“认床倒不至于。”海伦歪了歪头,蓝眼睛里浮起狡黠的光,“就是听见隔壁有动静,怕是什么老鼠偷油吃。”
江镇的后颈沁出冷汗。
他想起方才哈里说的硫磺皂味,想起老道说的“该见的人”,想起镜湖底莲花遗迹石壁上那句“因果相缠,自渡者生”。

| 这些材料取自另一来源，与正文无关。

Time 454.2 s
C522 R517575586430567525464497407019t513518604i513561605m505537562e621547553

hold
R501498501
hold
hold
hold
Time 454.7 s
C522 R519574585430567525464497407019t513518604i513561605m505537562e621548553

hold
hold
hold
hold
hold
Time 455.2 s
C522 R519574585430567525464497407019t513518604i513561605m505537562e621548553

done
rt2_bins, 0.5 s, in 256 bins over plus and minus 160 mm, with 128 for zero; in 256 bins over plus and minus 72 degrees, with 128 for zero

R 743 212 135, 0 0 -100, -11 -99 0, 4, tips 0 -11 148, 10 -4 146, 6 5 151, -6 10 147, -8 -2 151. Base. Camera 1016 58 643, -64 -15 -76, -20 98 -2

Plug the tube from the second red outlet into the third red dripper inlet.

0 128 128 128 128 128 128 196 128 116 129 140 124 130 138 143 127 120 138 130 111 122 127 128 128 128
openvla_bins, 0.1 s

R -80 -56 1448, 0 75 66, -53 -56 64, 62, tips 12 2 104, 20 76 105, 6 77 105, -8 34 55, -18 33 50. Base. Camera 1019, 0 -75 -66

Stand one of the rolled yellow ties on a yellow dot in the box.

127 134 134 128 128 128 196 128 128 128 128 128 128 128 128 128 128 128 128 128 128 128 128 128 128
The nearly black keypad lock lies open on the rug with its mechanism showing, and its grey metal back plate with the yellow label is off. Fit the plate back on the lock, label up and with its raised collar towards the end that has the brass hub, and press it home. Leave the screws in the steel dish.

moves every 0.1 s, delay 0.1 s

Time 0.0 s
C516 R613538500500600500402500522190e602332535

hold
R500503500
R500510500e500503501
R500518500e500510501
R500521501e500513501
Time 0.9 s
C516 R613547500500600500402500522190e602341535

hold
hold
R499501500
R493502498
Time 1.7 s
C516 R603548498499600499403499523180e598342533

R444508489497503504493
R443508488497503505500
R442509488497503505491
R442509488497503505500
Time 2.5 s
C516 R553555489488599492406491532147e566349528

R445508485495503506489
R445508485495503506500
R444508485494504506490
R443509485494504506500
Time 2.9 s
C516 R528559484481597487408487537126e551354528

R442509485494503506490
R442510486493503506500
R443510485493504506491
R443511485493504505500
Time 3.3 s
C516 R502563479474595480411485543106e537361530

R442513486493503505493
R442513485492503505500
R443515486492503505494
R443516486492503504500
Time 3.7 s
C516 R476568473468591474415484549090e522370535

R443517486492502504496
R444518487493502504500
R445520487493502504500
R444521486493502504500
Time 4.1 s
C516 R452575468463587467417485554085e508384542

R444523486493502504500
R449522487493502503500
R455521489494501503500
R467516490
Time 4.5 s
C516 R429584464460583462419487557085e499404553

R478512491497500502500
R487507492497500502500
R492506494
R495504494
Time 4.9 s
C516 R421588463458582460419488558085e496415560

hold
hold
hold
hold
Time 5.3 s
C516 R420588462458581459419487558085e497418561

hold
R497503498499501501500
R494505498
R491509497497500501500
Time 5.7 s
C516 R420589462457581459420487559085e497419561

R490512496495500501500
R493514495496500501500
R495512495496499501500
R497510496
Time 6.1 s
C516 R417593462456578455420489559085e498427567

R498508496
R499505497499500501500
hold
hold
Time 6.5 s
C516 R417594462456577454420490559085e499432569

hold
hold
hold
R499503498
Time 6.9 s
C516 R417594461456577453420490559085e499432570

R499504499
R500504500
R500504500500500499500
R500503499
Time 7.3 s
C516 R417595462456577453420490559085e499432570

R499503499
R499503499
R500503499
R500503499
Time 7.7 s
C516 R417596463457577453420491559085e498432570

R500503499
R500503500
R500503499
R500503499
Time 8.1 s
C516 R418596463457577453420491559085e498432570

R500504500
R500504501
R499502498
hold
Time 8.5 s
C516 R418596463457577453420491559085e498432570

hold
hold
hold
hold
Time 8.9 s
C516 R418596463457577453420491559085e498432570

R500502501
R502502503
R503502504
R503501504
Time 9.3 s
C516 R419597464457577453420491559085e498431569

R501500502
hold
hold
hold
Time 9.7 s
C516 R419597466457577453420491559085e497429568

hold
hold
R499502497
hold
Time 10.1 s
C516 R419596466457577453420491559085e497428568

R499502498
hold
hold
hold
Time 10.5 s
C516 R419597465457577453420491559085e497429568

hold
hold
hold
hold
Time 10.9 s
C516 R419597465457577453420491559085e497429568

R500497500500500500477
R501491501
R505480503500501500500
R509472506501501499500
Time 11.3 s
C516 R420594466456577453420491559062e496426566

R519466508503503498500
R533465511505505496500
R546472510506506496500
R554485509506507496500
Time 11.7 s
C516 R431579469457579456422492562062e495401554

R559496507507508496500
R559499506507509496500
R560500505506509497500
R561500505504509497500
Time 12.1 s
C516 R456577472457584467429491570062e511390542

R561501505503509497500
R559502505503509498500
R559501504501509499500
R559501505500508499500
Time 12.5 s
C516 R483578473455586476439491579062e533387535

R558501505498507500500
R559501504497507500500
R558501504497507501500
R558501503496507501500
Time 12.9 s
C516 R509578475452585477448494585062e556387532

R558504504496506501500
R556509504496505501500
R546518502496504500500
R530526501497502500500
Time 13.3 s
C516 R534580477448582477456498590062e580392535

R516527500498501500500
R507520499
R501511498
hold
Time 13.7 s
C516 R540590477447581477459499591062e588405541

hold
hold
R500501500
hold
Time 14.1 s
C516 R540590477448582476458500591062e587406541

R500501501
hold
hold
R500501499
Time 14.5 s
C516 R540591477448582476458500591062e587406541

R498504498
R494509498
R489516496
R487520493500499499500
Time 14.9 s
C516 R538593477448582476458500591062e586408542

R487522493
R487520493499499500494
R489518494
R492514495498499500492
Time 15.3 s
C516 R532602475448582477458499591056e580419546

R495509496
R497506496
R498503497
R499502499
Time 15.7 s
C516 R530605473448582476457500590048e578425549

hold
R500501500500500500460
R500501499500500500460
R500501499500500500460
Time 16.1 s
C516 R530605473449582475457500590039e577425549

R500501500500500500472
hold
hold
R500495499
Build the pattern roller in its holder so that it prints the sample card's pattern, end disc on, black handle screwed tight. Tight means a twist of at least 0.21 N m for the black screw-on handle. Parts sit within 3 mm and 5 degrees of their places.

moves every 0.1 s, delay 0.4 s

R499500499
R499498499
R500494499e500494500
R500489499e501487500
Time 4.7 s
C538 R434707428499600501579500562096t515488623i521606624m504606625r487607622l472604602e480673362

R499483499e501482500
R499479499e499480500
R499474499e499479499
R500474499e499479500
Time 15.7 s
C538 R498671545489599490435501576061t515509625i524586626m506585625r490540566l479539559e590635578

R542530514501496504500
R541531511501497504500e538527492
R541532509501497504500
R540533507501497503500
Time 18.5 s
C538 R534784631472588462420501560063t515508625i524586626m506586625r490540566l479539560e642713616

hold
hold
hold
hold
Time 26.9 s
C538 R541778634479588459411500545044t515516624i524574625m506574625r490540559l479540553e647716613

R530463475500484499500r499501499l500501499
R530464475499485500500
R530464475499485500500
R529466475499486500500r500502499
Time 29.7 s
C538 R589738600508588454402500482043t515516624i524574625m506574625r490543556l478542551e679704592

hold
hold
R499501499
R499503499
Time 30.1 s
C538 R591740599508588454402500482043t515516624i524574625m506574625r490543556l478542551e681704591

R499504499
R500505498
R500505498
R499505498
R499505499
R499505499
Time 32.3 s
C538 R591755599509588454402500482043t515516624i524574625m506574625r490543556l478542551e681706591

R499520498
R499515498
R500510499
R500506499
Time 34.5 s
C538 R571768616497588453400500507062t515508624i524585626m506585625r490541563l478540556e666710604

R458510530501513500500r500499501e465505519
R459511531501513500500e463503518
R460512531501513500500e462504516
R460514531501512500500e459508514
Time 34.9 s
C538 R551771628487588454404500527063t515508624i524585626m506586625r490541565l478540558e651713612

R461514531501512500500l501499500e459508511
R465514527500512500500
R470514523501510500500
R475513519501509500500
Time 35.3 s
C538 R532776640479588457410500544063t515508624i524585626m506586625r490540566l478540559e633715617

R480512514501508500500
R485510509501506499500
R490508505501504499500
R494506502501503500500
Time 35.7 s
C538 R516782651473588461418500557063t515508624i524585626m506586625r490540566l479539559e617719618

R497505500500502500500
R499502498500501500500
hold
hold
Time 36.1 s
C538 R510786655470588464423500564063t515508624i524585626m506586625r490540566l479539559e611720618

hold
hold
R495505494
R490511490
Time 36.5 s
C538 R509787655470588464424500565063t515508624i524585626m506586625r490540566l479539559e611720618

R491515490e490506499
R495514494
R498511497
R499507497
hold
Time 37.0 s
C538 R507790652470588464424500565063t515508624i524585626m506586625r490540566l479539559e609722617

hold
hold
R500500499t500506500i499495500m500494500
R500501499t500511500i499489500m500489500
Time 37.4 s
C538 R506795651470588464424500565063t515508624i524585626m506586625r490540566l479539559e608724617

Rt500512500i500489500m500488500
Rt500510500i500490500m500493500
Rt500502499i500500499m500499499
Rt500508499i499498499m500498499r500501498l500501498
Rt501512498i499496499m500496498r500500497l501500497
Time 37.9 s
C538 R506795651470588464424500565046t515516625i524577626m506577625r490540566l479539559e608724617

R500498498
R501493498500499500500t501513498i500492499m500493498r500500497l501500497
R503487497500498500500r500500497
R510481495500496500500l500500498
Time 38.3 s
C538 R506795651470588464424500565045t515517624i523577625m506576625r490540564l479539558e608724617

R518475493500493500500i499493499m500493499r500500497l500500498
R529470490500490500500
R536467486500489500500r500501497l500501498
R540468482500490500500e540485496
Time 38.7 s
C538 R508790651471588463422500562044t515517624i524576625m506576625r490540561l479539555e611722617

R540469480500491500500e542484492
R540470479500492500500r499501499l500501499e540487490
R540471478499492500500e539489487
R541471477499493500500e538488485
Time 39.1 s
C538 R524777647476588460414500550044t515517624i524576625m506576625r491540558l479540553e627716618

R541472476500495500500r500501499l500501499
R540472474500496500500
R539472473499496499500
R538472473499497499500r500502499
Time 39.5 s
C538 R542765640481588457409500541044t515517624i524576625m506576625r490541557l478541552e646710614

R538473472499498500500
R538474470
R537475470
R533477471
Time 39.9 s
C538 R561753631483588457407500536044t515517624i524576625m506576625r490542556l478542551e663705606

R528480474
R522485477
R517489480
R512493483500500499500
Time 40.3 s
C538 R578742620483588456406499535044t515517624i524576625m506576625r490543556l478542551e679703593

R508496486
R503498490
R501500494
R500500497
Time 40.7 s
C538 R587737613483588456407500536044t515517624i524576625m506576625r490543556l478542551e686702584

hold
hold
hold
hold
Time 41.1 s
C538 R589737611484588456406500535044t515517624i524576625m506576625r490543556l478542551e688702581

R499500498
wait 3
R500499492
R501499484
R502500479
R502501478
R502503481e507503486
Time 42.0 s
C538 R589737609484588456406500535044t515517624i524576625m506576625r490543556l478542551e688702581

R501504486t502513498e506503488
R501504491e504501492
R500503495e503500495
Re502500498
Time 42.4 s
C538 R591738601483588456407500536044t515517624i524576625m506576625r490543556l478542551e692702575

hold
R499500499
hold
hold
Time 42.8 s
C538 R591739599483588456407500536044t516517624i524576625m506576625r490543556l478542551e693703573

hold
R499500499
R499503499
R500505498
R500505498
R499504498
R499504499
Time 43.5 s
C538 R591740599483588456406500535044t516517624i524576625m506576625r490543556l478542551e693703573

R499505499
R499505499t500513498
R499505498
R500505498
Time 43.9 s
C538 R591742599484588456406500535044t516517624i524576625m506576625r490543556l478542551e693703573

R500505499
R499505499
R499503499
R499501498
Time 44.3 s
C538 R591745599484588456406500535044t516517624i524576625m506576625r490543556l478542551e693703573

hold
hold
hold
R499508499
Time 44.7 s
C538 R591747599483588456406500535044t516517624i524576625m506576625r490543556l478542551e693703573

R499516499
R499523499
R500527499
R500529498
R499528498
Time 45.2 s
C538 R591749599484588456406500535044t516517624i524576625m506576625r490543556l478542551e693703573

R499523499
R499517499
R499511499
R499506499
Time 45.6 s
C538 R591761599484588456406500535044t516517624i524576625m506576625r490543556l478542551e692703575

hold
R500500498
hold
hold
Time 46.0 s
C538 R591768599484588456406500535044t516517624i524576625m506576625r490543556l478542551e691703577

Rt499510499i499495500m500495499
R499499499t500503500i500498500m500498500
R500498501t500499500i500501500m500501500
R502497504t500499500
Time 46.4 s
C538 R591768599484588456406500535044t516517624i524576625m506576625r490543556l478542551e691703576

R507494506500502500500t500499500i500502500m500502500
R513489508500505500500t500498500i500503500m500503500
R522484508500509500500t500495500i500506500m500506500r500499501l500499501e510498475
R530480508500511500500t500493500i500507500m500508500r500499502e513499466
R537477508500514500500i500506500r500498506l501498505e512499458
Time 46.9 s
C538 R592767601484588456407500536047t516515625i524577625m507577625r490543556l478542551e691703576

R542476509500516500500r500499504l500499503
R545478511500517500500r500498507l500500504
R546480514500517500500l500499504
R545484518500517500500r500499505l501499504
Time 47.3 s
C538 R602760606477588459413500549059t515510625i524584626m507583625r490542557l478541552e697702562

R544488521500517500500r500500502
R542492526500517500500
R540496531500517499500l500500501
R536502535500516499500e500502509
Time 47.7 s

此刻他突然明白,所谓“该见的人”,怕不是什么救星,而是来索他前世孽债的催命符。
“老鼠?”他松开栏杆,反手摸向腰间的战锤,“若真有老鼠,倒省得我明早去演武场活动筋骨。”
夜风突然转了方向,卷着木槿花扑在两人脸上。
海伦的发绳“啪”地断开,乌发如瀑垂落,遮住了她眼底翻涌的暗潮。
她弯腰拾起落在栏杆上的木簪,六瓣莲的雕纹在月光下闪了闪:“江三少总把战锤挂在腰间,不怕压坏了腰?”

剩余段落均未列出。